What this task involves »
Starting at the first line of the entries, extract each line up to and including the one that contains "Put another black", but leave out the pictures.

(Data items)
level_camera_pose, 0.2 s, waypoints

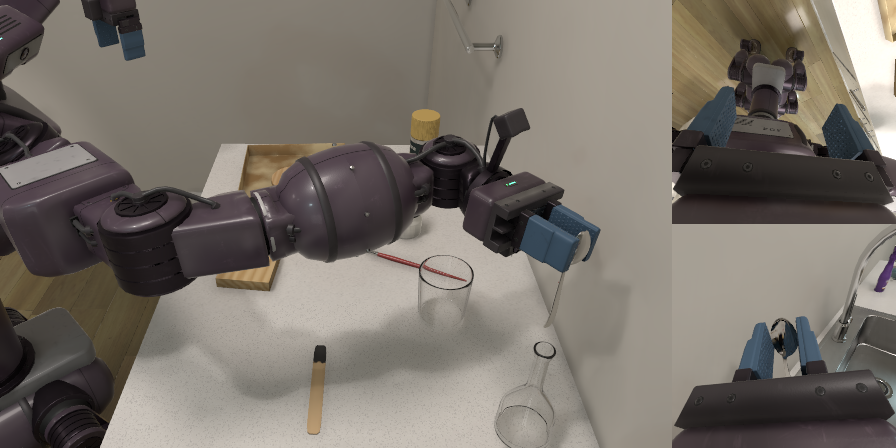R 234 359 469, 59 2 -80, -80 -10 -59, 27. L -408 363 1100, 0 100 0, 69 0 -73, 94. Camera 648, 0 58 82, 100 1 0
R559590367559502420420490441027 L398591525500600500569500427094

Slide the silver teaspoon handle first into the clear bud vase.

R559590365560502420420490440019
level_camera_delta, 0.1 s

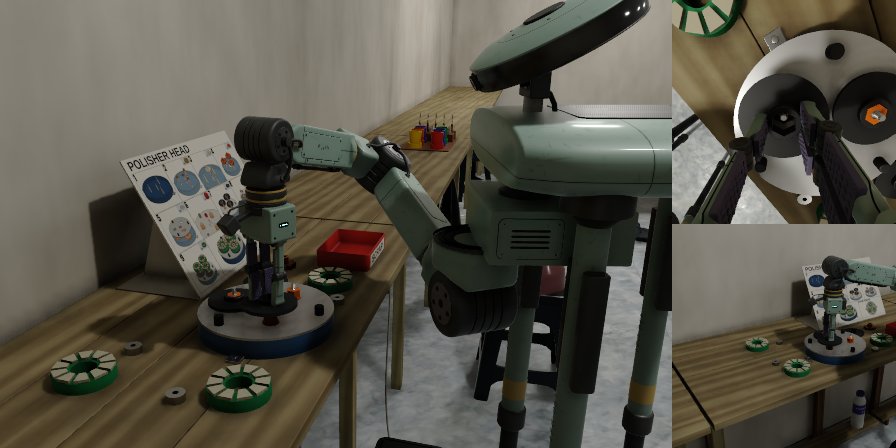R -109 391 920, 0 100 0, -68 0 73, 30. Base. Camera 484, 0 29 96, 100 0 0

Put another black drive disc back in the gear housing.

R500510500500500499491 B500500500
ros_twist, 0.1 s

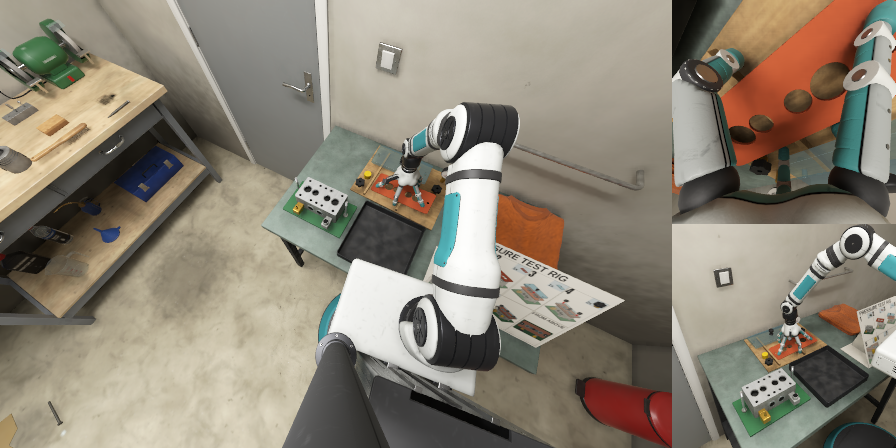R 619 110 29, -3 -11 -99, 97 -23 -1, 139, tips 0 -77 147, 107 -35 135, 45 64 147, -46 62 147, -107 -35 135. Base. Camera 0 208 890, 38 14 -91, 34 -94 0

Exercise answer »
level_camera_pose, 0.2 s, waypoints

R 234 359 469, 59 2 -80, -80 -10 -59, 27. L -408 363 1100, 0 100 0, 69 0 -73, 94. Camera 648, 0 58 82, 100 1 0
R559590367559502420420490441027 L398591525500600500569500427094

Slide the silver teaspoon handle first into the clear bud vase.

R559590365560502420420490440019
level_camera_delta, 0.1 s

R -109 391 920, 0 100 0, -68 0 73, 30. Base. Camera 484, 0 29 96, 100 0 0

Put another black drive disc back in the gear housing.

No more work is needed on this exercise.